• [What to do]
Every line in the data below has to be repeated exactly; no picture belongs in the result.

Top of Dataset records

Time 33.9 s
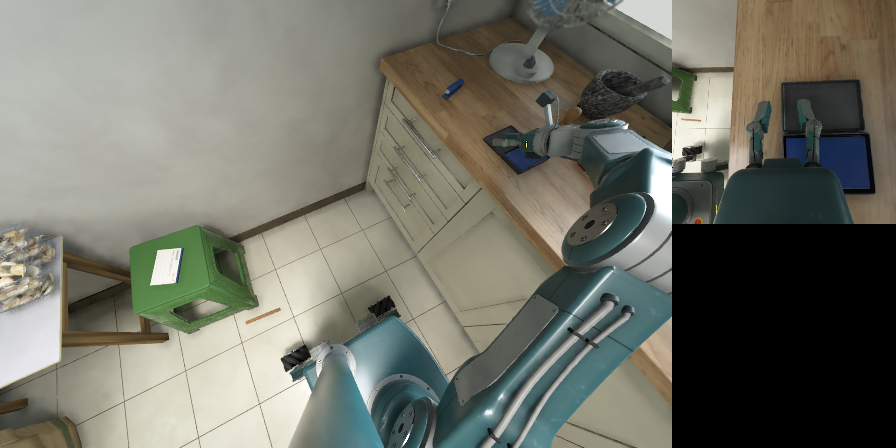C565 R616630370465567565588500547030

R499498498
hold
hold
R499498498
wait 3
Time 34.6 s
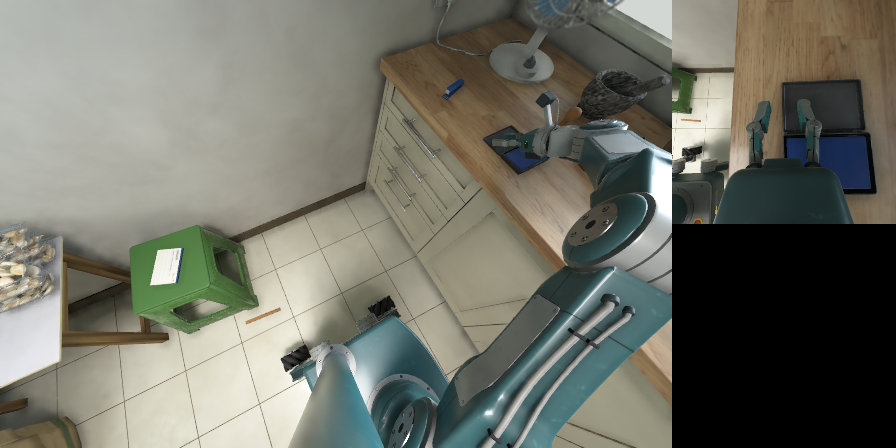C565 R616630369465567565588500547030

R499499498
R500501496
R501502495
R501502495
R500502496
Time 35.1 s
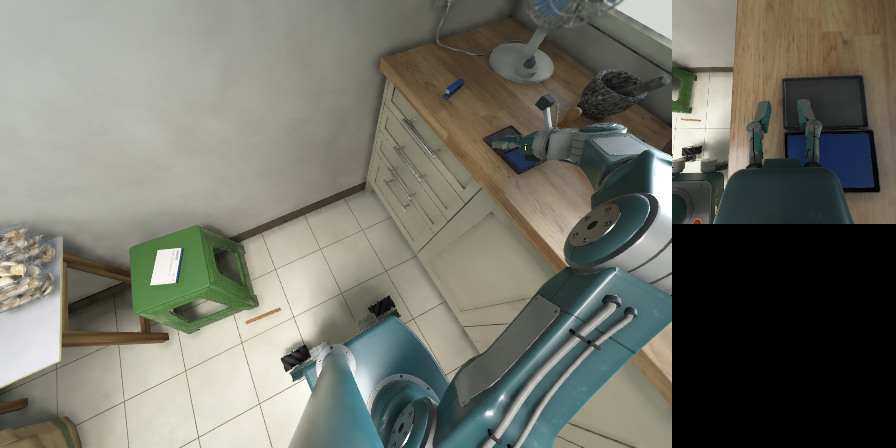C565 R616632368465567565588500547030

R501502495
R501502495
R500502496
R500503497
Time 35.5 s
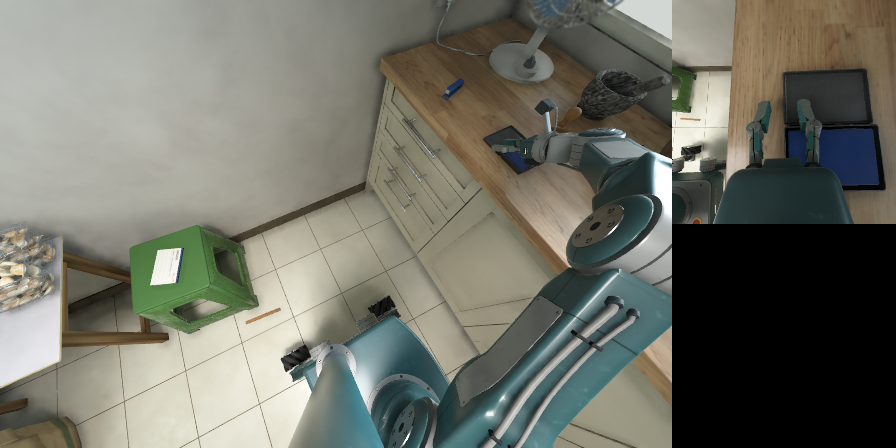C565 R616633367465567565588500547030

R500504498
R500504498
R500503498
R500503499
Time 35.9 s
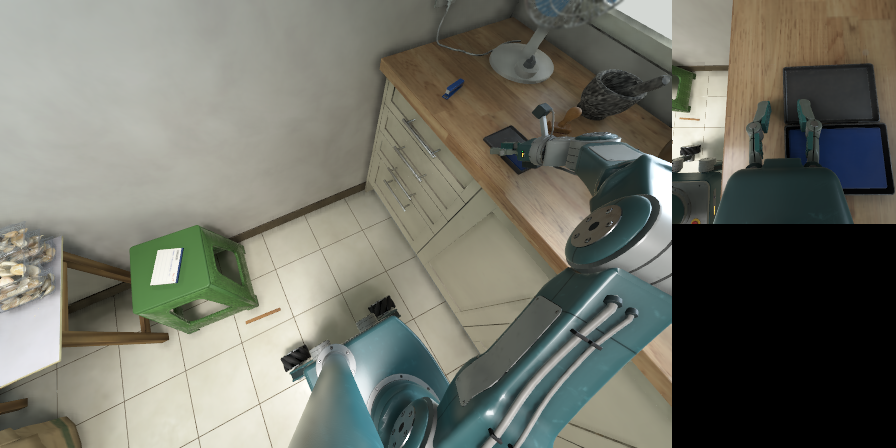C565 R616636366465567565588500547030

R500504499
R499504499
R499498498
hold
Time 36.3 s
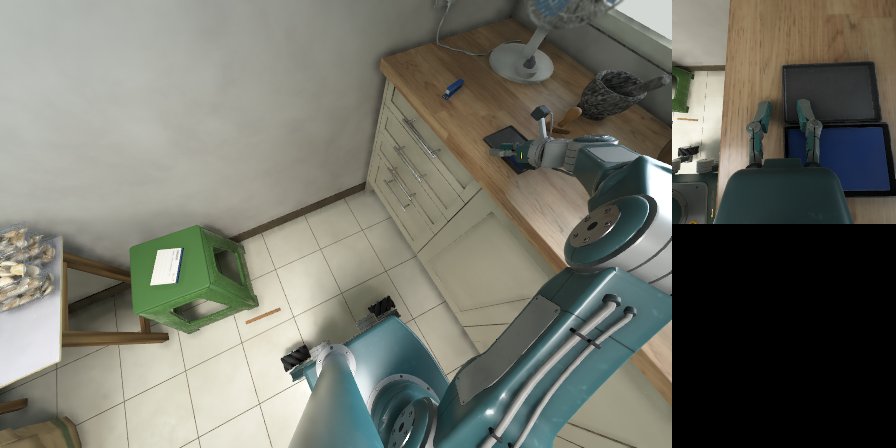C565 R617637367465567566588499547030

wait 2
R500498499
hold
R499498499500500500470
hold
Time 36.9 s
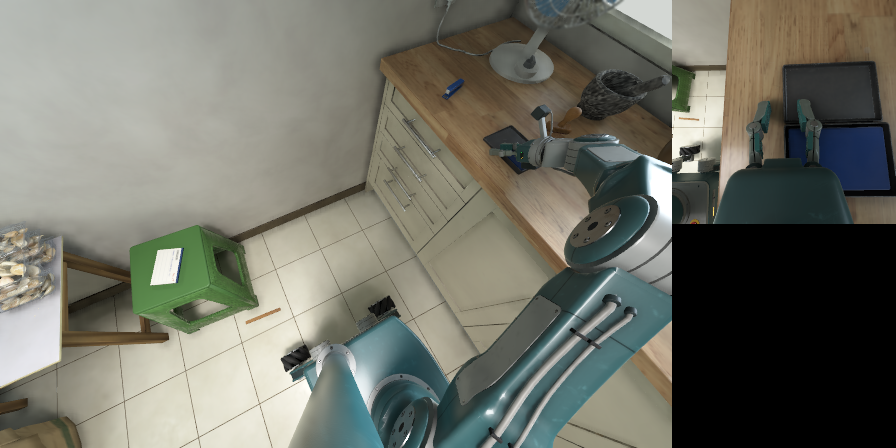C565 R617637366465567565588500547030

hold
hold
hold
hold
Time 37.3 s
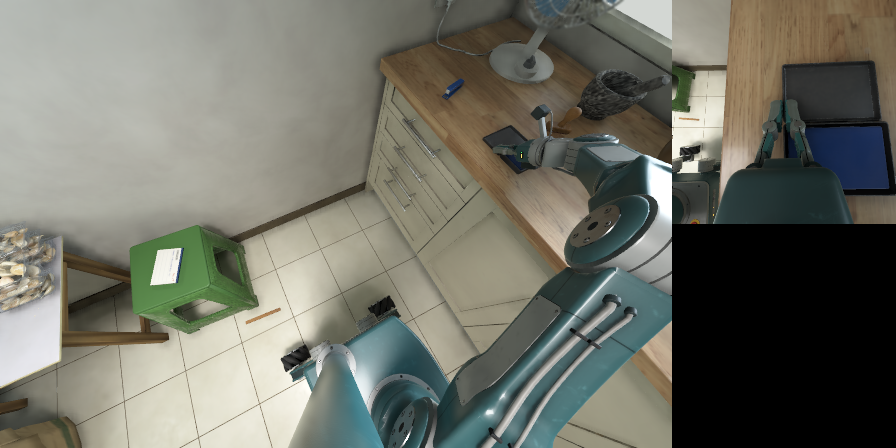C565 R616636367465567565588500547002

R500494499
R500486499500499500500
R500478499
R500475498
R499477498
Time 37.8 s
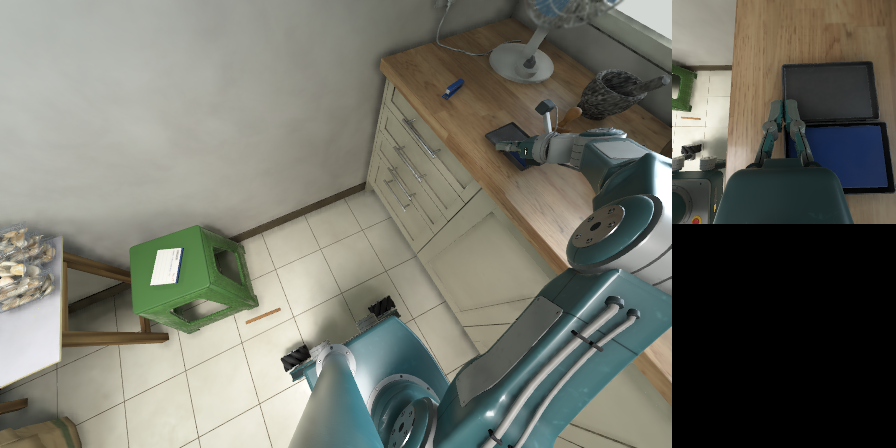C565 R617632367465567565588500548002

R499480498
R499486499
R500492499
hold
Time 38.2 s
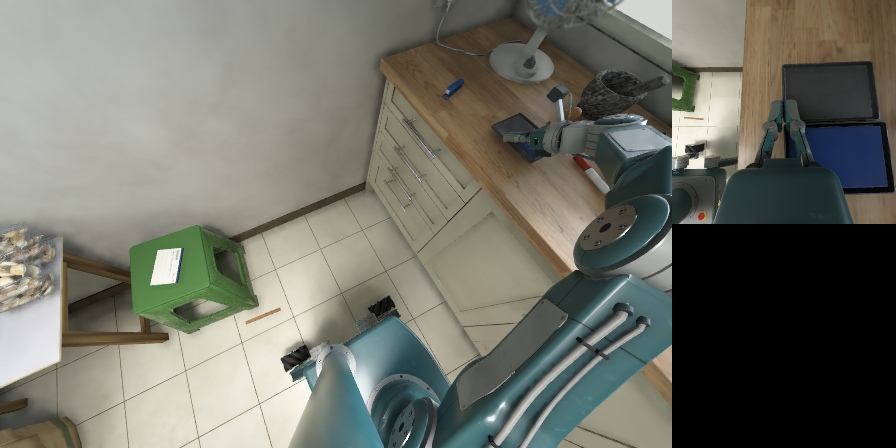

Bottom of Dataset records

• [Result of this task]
Time 33.9 s
C565 R616630370465567565588500547030

R499498498
hold
hold
R499498498
wait 3
Time 34.6 s
C565 R616630369465567565588500547030

R499499498
R500501496
R501502495
R501502495
R500502496
Time 35.1 s
C565 R616632368465567565588500547030

R501502495
R501502495
R500502496
R500503497
Time 35.5 s
C565 R616633367465567565588500547030

R500504498
R500504498
R500503498
R500503499
Time 35.9 s
C565 R616636366465567565588500547030

R500504499
R499504499
R499498498
hold
Time 36.3 s
C565 R617637367465567566588499547030

wait 2
R500498499
hold
R499498499500500500470
hold
Time 36.9 s
C565 R617637366465567565588500547030

hold
hold
hold
hold
Time 37.3 s
C565 R616636367465567565588500547002

R500494499
R500486499500499500500
R500478499
R500475498
R499477498
Time 37.8 s
C565 R617632367465567565588500548002

R499480498
R499486499
R500492499
hold
Time 38.2 s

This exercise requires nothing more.